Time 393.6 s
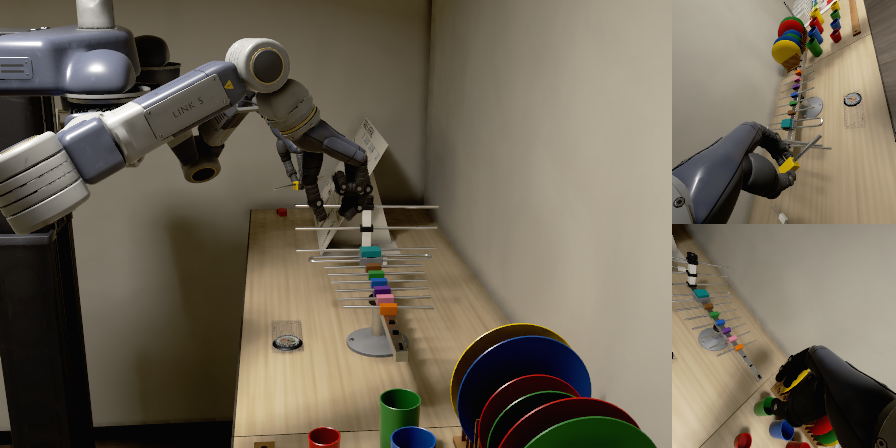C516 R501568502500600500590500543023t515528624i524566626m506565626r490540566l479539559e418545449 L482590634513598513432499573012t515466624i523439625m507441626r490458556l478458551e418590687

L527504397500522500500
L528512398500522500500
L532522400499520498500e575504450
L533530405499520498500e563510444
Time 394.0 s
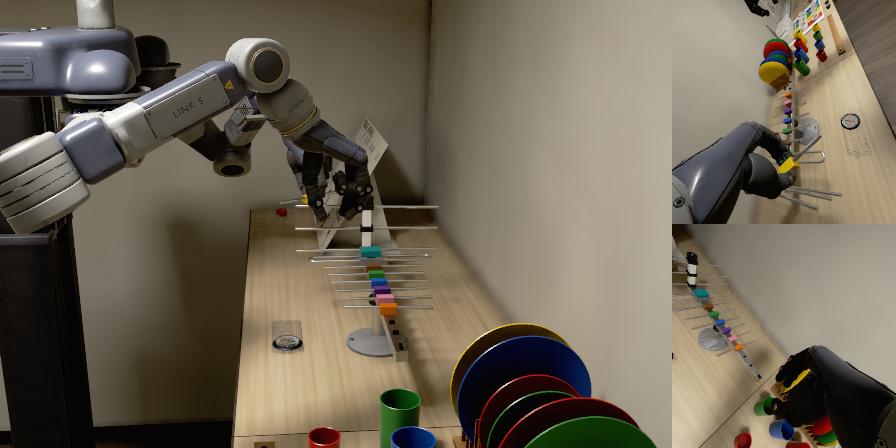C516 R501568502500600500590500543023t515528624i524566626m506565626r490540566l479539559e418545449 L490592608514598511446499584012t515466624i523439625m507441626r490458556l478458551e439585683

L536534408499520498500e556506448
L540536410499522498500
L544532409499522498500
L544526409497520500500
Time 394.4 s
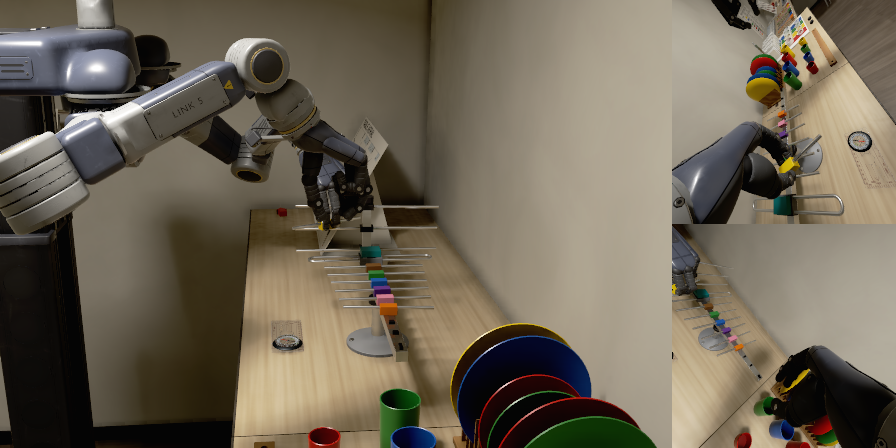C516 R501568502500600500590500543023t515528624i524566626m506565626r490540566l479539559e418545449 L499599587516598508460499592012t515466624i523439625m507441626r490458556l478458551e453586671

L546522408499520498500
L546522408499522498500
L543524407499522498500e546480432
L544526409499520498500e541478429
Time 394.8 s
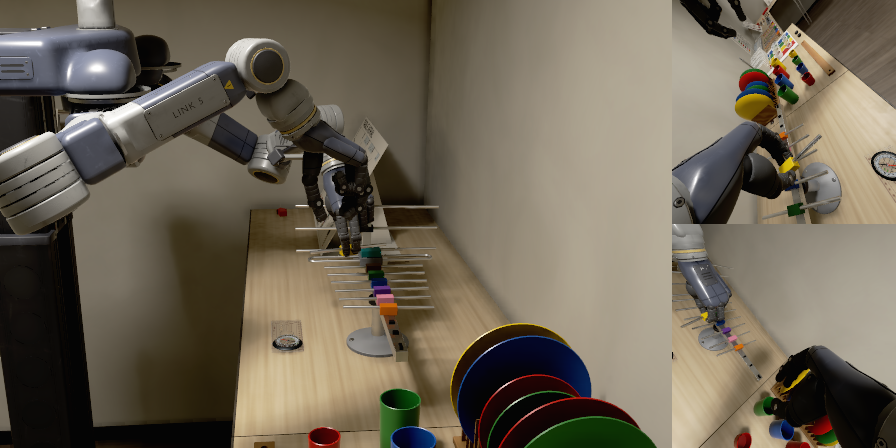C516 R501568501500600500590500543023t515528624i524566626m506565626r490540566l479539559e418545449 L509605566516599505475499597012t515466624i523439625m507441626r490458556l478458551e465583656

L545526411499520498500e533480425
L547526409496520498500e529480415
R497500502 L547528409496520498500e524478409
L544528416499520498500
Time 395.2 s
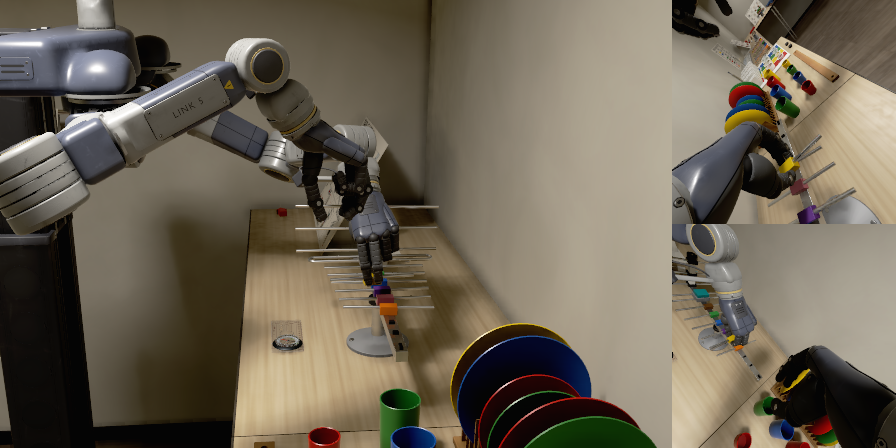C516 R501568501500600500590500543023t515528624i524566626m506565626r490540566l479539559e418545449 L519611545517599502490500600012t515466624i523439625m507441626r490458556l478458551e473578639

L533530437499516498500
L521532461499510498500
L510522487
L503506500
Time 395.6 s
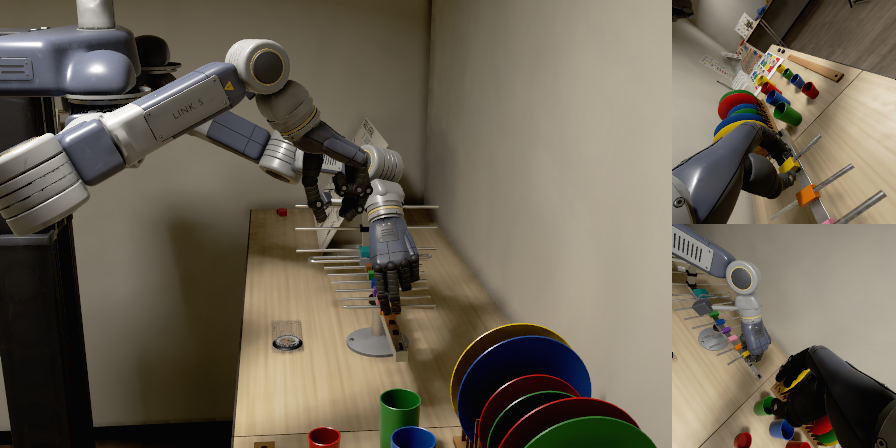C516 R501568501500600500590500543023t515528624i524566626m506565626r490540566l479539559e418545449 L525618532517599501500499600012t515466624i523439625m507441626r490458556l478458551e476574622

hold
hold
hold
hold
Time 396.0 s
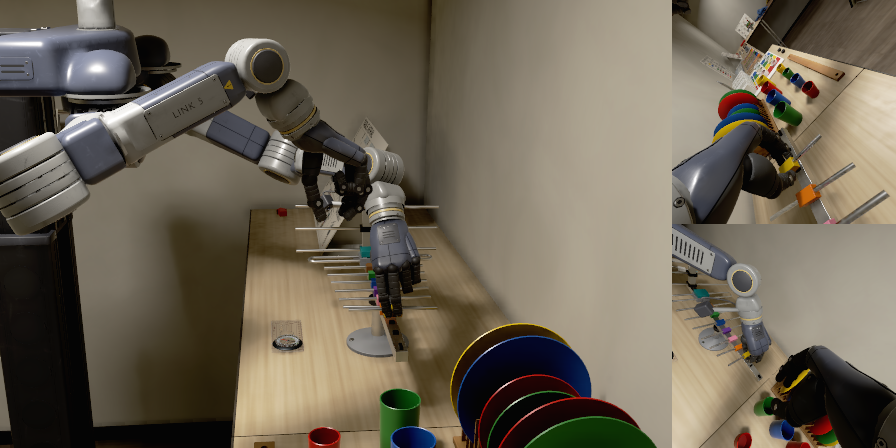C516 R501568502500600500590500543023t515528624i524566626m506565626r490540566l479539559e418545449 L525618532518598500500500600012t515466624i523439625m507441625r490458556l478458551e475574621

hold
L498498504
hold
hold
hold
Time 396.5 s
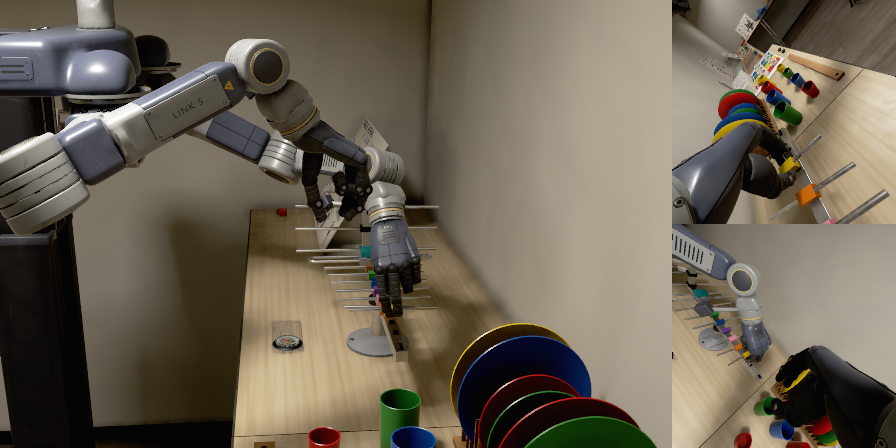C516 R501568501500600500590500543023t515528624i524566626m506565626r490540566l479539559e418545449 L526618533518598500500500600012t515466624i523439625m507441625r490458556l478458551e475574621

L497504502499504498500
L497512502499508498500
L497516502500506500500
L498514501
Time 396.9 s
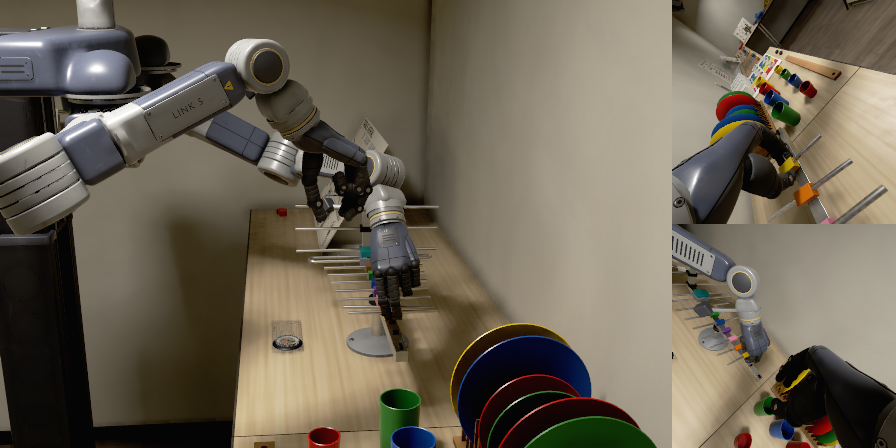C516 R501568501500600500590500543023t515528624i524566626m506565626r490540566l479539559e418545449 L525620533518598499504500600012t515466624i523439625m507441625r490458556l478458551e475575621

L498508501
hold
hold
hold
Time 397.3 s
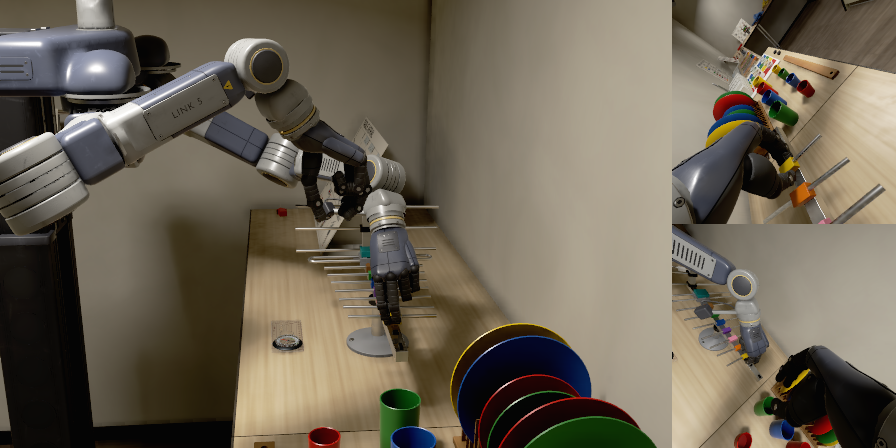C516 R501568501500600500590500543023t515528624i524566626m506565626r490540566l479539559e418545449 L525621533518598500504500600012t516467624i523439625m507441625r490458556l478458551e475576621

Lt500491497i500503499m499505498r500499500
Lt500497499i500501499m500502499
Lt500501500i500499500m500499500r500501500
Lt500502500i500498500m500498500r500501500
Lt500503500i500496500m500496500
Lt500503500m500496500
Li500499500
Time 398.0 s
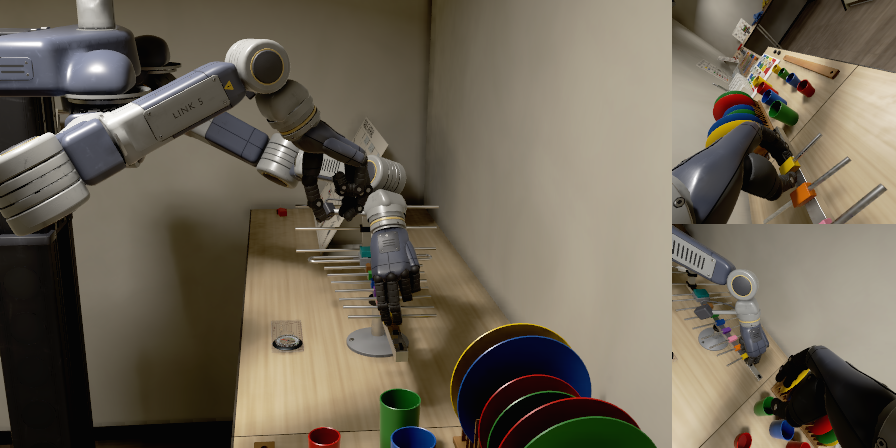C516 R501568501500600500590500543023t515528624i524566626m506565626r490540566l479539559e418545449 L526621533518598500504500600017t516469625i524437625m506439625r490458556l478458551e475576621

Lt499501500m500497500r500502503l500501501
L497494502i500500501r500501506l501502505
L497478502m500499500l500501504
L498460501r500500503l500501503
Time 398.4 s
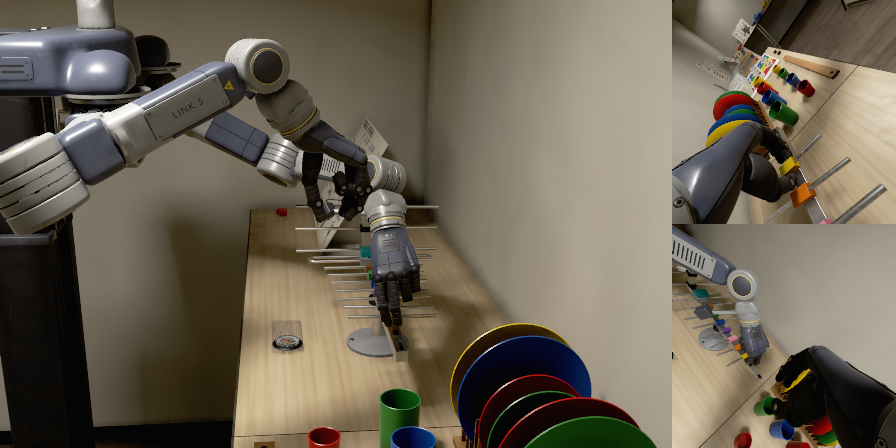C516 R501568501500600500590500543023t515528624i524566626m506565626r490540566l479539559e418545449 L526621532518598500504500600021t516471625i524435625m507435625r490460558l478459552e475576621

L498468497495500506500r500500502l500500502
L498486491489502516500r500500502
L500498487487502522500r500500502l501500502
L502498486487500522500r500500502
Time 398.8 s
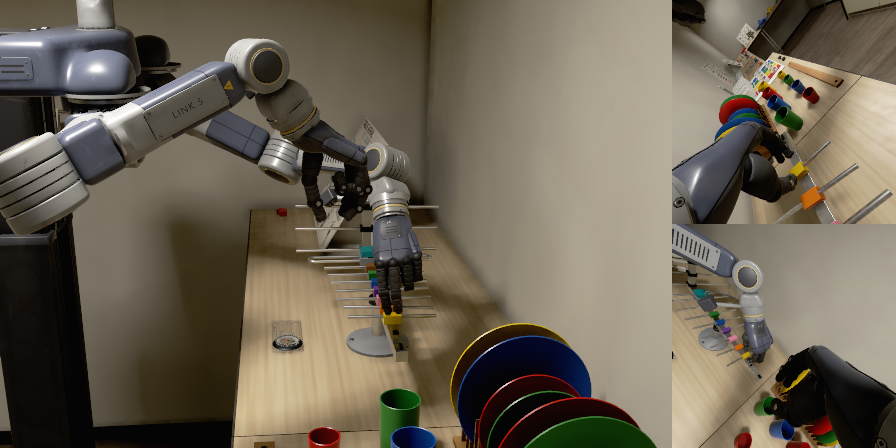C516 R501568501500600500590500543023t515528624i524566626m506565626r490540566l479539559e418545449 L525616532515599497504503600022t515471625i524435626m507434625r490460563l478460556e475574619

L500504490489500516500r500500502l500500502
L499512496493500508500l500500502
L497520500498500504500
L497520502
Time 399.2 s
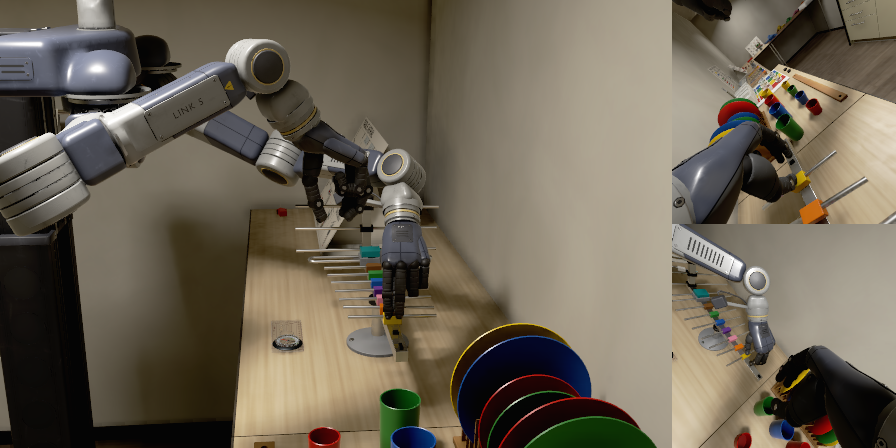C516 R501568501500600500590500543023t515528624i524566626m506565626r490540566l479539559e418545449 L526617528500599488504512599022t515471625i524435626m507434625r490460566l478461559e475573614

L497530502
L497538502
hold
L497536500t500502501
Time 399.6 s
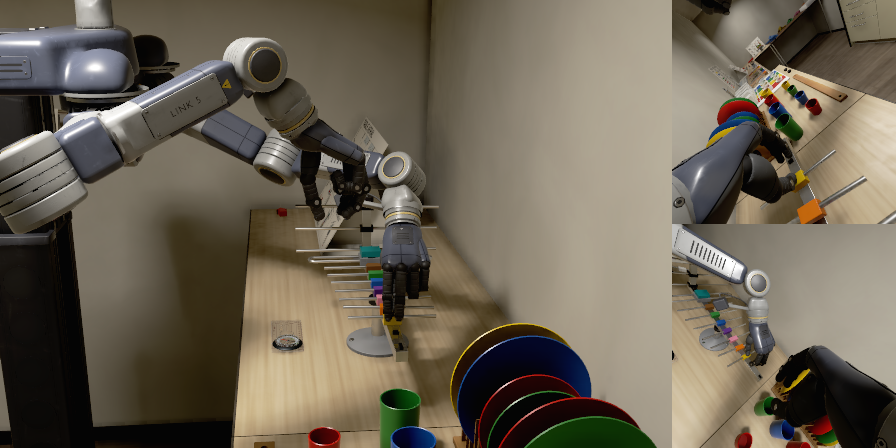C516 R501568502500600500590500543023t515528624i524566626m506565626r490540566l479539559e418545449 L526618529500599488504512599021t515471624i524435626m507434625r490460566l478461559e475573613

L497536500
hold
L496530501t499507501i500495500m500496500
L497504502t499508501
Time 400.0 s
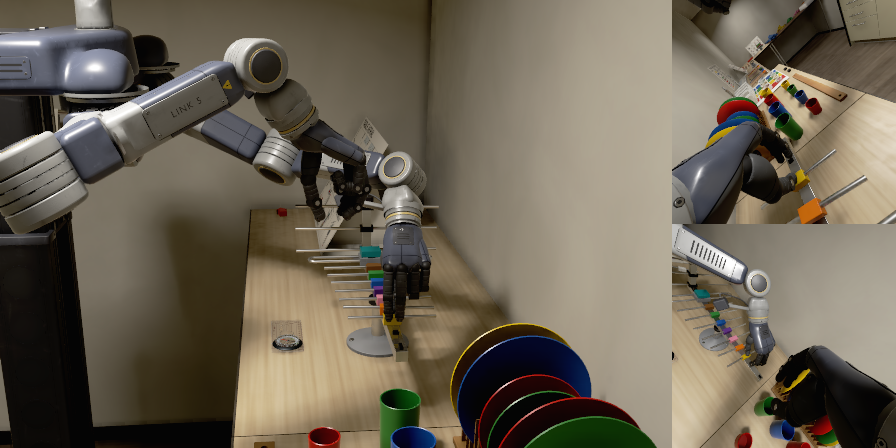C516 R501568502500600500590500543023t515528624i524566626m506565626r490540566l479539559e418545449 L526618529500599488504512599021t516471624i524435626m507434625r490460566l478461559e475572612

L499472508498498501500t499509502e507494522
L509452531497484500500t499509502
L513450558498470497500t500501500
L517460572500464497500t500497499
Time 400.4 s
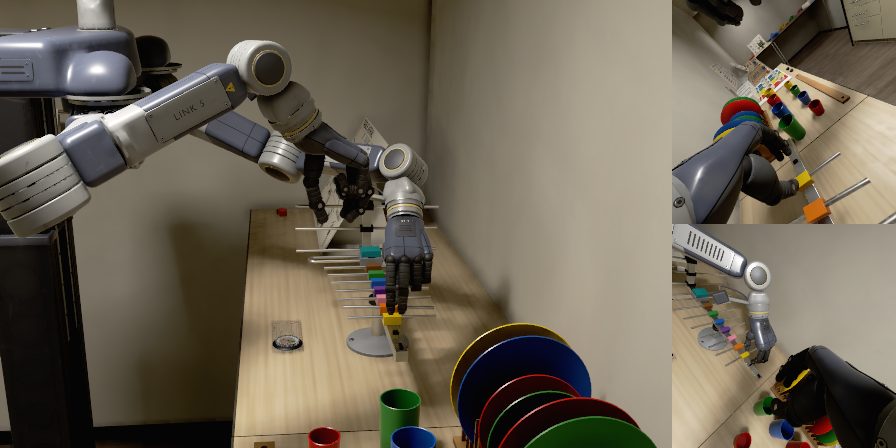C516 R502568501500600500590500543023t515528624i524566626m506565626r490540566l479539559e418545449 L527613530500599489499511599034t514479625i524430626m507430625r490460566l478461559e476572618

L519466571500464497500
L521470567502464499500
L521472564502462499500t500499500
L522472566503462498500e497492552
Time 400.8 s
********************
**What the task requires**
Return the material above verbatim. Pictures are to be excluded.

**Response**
Time 393.6 s
C516 R501568502500600500590500543023t515528624i524566626m506565626r490540566l479539559e418545449 L482590634513598513432499573012t515466624i523439625m507441626r490458556l478458551e418590687

L527504397500522500500
L528512398500522500500
L532522400499520498500e575504450
L533530405499520498500e563510444
Time 394.0 s
C516 R501568502500600500590500543023t515528624i524566626m506565626r490540566l479539559e418545449 L490592608514598511446499584012t515466624i523439625m507441626r490458556l478458551e439585683

L536534408499520498500e556506448
L540536410499522498500
L544532409499522498500
L544526409497520500500
Time 394.4 s
C516 R501568502500600500590500543023t515528624i524566626m506565626r490540566l479539559e418545449 L499599587516598508460499592012t515466624i523439625m507441626r490458556l478458551e453586671

L546522408499520498500
L546522408499522498500
L543524407499522498500e546480432
L544526409499520498500e541478429
Time 394.8 s
C516 R501568501500600500590500543023t515528624i524566626m506565626r490540566l479539559e418545449 L509605566516599505475499597012t515466624i523439625m507441626r490458556l478458551e465583656

L545526411499520498500e533480425
L547526409496520498500e529480415
R497500502 L547528409496520498500e524478409
L544528416499520498500
Time 395.2 s
C516 R501568501500600500590500543023t515528624i524566626m506565626r490540566l479539559e418545449 L519611545517599502490500600012t515466624i523439625m507441626r490458556l478458551e473578639

L533530437499516498500
L521532461499510498500
L510522487
L503506500
Time 395.6 s
C516 R501568501500600500590500543023t515528624i524566626m506565626r490540566l479539559e418545449 L525618532517599501500499600012t515466624i523439625m507441626r490458556l478458551e476574622

hold
hold
hold
hold
Time 396.0 s
C516 R501568502500600500590500543023t515528624i524566626m506565626r490540566l479539559e418545449 L525618532518598500500500600012t515466624i523439625m507441625r490458556l478458551e475574621

hold
L498498504
hold
hold
hold
Time 396.5 s
C516 R501568501500600500590500543023t515528624i524566626m506565626r490540566l479539559e418545449 L526618533518598500500500600012t515466624i523439625m507441625r490458556l478458551e475574621

L497504502499504498500
L497512502499508498500
L497516502500506500500
L498514501
Time 396.9 s
C516 R501568501500600500590500543023t515528624i524566626m506565626r490540566l479539559e418545449 L525620533518598499504500600012t515466624i523439625m507441625r490458556l478458551e475575621

L498508501
hold
hold
hold
Time 397.3 s
C516 R501568501500600500590500543023t515528624i524566626m506565626r490540566l479539559e418545449 L525621533518598500504500600012t516467624i523439625m507441625r490458556l478458551e475576621

Lt500491497i500503499m499505498r500499500
Lt500497499i500501499m500502499
Lt500501500i500499500m500499500r500501500
Lt500502500i500498500m500498500r500501500
Lt500503500i500496500m500496500
Lt500503500m500496500
Li500499500
Time 398.0 s
C516 R501568501500600500590500543023t515528624i524566626m506565626r490540566l479539559e418545449 L526621533518598500504500600017t516469625i524437625m506439625r490458556l478458551e475576621

Lt499501500m500497500r500502503l500501501
L497494502i500500501r500501506l501502505
L497478502m500499500l500501504
L498460501r500500503l500501503
Time 398.4 s
C516 R501568501500600500590500543023t515528624i524566626m506565626r490540566l479539559e418545449 L526621532518598500504500600021t516471625i524435625m507435625r490460558l478459552e475576621

L498468497495500506500r500500502l500500502
L498486491489502516500r500500502
L500498487487502522500r500500502l501500502
L502498486487500522500r500500502
Time 398.8 s
C516 R501568501500600500590500543023t515528624i524566626m506565626r490540566l479539559e418545449 L525616532515599497504503600022t515471625i524435626m507434625r490460563l478460556e475574619

L500504490489500516500r500500502l500500502
L499512496493500508500l500500502
L497520500498500504500
L497520502
Time 399.2 s
C516 R501568501500600500590500543023t515528624i524566626m506565626r490540566l479539559e418545449 L526617528500599488504512599022t515471625i524435626m507434625r490460566l478461559e475573614

L497530502
L497538502
hold
L497536500t500502501
Time 399.6 s
C516 R501568502500600500590500543023t515528624i524566626m506565626r490540566l479539559e418545449 L526618529500599488504512599021t515471624i524435626m507434625r490460566l478461559e475573613

L497536500
hold
L496530501t499507501i500495500m500496500
L497504502t499508501
Time 400.0 s
C516 R501568502500600500590500543023t515528624i524566626m506565626r490540566l479539559e418545449 L526618529500599488504512599021t516471624i524435626m507434625r490460566l478461559e475572612

L499472508498498501500t499509502e507494522
L509452531497484500500t499509502
L513450558498470497500t500501500
L517460572500464497500t500497499
Time 400.4 s
C516 R502568501500600500590500543023t515528624i524566626m506565626r490540566l479539559e418545449 L527613530500599489499511599034t514479625i524430626m507430625r490460566l478461559e476572618

L519466571500464497500
L521470567502464499500
L521472564502462499500t500499500
L522472566503462498500e497492552
Time 400.8 s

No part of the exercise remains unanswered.